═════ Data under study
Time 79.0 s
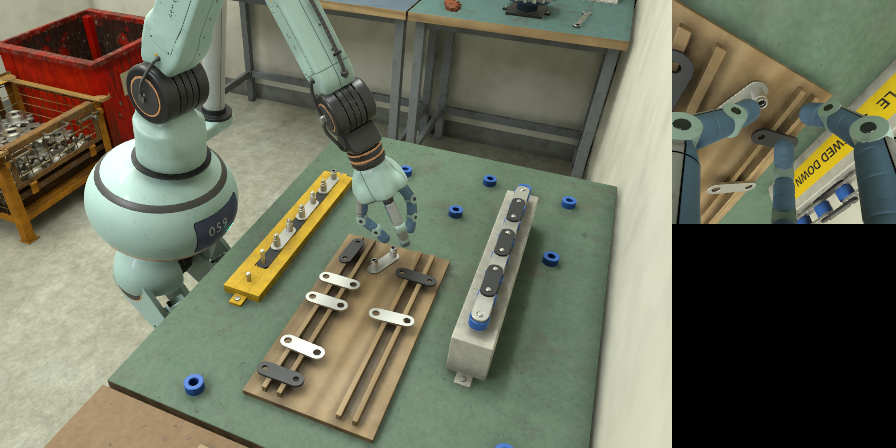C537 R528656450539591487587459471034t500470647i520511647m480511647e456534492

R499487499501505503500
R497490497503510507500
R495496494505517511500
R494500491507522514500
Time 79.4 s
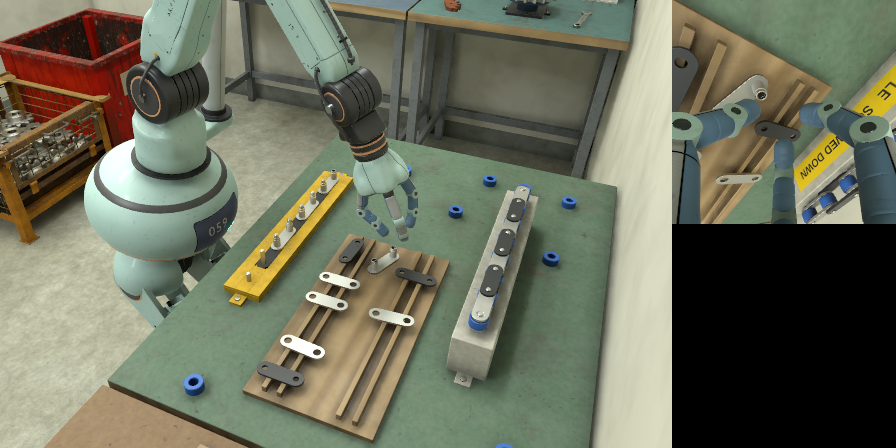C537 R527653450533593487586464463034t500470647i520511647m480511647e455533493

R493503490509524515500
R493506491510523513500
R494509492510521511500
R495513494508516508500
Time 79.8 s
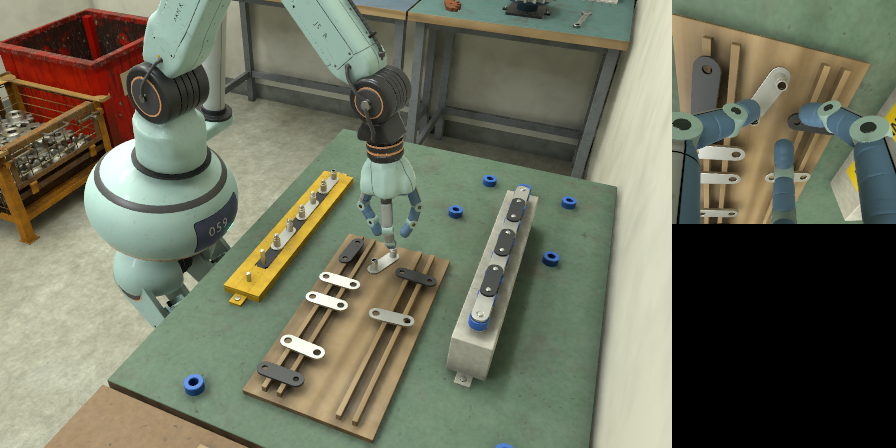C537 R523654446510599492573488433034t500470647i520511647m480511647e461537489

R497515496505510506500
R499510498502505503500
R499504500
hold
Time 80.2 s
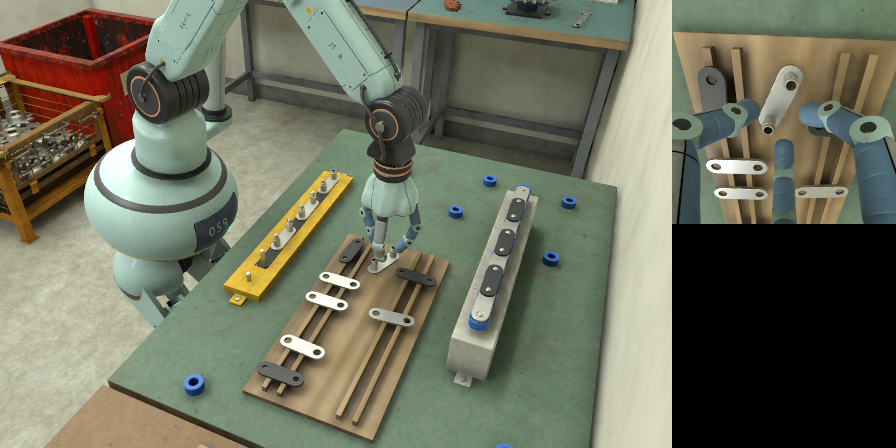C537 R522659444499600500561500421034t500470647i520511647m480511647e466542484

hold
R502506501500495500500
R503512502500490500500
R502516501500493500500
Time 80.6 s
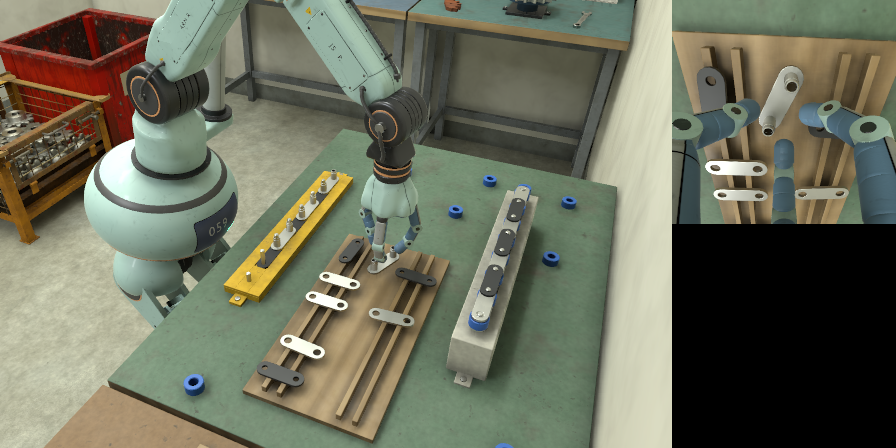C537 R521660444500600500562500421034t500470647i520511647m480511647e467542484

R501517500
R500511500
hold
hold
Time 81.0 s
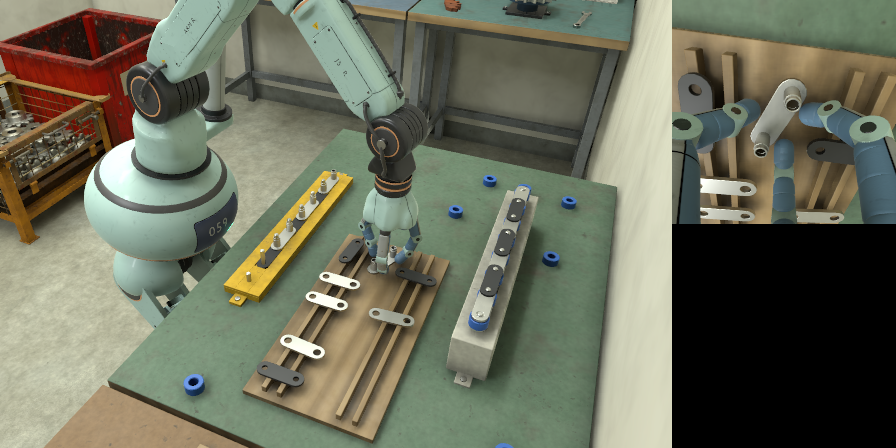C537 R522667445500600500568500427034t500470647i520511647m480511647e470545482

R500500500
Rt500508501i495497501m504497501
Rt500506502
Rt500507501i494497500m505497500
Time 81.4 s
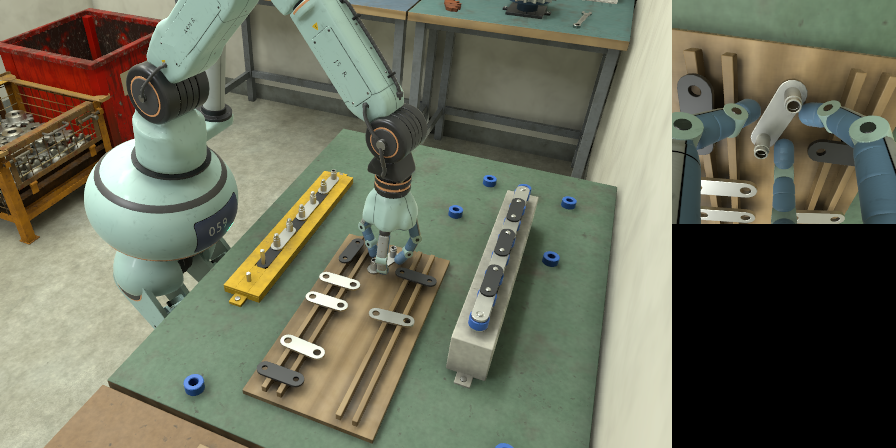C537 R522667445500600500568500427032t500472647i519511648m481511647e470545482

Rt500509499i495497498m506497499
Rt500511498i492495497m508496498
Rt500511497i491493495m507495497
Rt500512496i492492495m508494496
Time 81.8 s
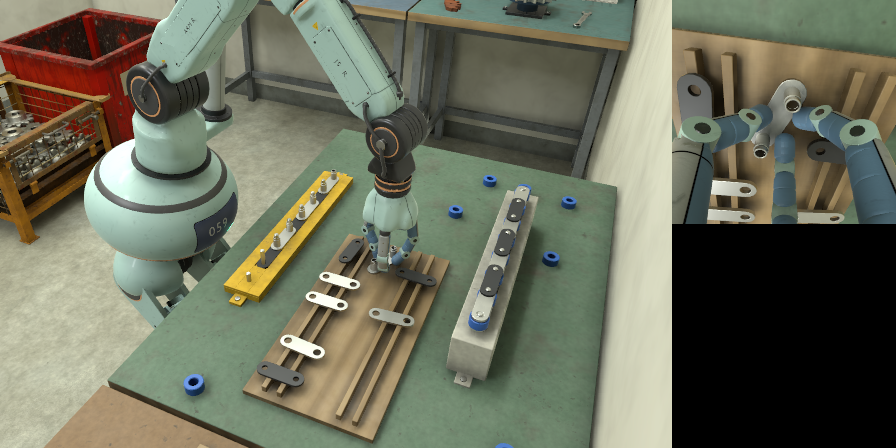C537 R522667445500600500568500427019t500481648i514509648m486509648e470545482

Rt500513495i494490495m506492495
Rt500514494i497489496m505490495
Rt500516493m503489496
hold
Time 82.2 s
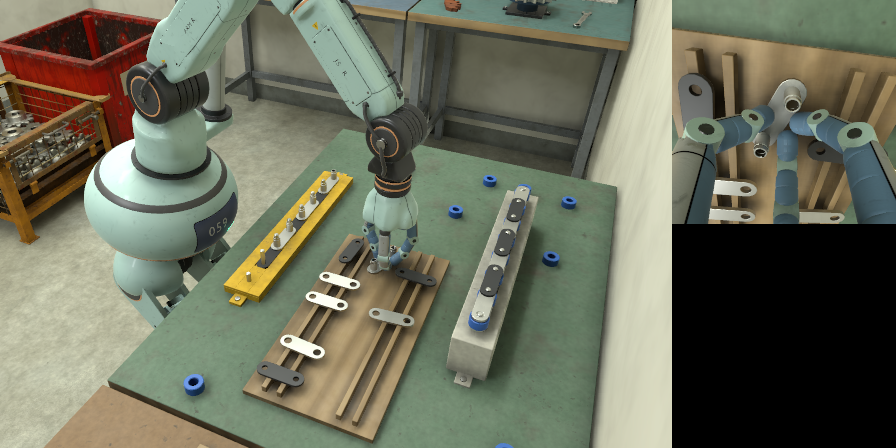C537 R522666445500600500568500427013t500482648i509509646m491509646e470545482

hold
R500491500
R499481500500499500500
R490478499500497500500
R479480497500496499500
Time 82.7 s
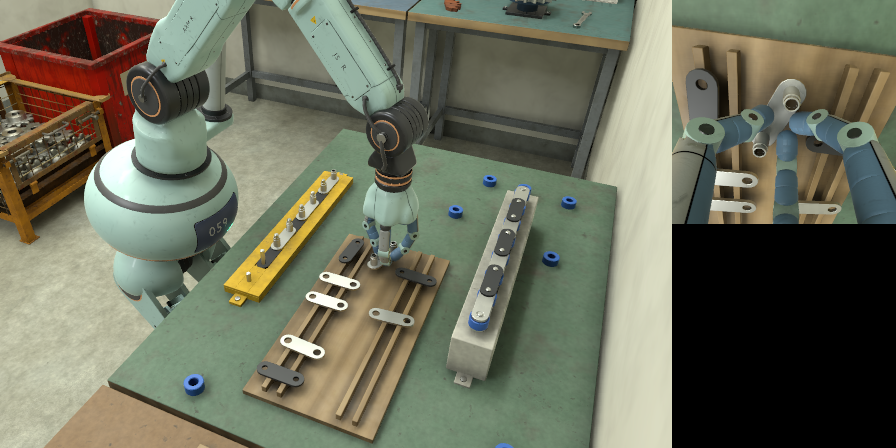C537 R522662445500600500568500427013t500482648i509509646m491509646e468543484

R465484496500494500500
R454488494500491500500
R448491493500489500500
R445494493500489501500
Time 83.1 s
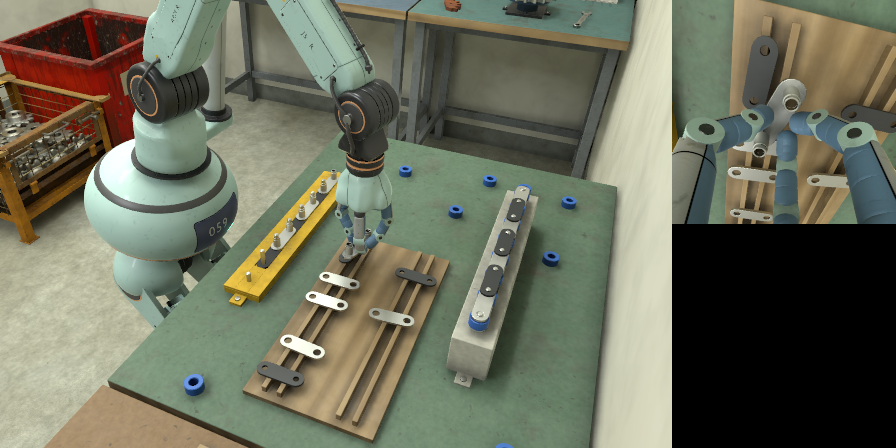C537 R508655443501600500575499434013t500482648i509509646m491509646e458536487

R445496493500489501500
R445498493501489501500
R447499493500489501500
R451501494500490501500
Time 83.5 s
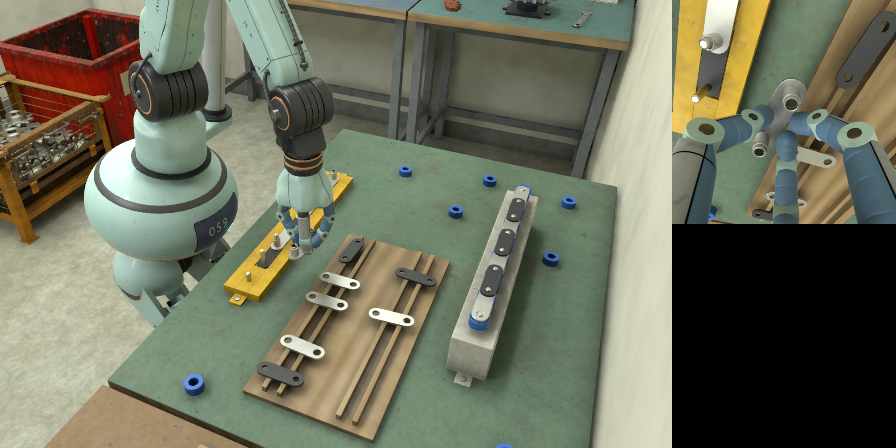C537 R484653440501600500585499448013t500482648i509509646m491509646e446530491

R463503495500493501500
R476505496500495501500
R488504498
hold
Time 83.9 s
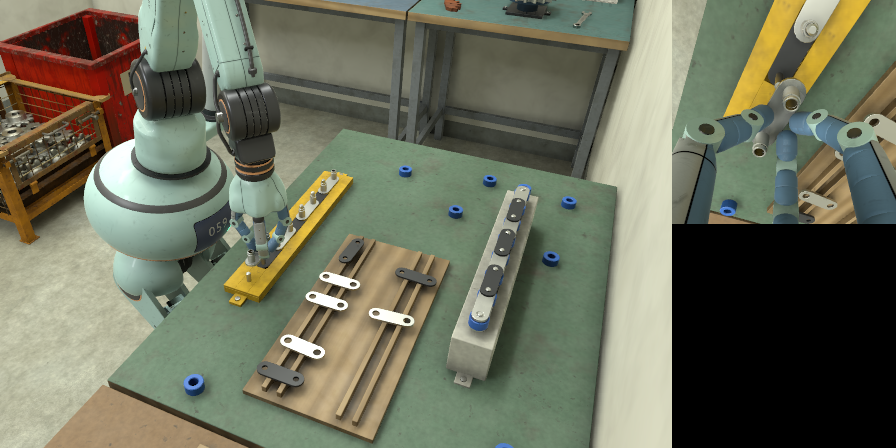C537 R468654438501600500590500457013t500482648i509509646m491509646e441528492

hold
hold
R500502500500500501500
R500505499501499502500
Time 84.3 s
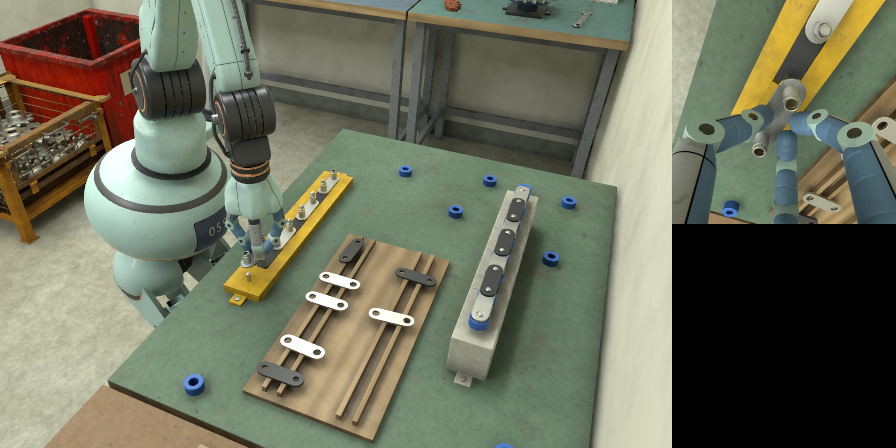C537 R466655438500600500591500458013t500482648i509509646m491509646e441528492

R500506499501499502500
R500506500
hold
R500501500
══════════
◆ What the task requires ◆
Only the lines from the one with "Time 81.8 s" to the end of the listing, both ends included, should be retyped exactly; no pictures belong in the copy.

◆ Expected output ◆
Time 81.8 s
C537 R522667445500600500568500427019t500481648i514509648m486509648e470545482

Rt500513495i494490495m506492495
Rt500514494i497489496m505490495
Rt500516493m503489496
hold
Time 82.2 s
C537 R522666445500600500568500427013t500482648i509509646m491509646e470545482

hold
R500491500
R499481500500499500500
R490478499500497500500
R479480497500496499500
Time 82.7 s
C537 R522662445500600500568500427013t500482648i509509646m491509646e468543484

R465484496500494500500
R454488494500491500500
R448491493500489500500
R445494493500489501500
Time 83.1 s
C537 R508655443501600500575499434013t500482648i509509646m491509646e458536487

R445496493500489501500
R445498493501489501500
R447499493500489501500
R451501494500490501500
Time 83.5 s
C537 R484653440501600500585499448013t500482648i509509646m491509646e446530491

R463503495500493501500
R476505496500495501500
R488504498
hold
Time 83.9 s
C537 R468654438501600500590500457013t500482648i509509646m491509646e441528492

hold
hold
R500502500500500501500
R500505499501499502500
Time 84.3 s
C537 R466655438500600500591500458013t500482648i509509646m491509646e441528492

R500506499501499502500
R500506500
hold
R500501500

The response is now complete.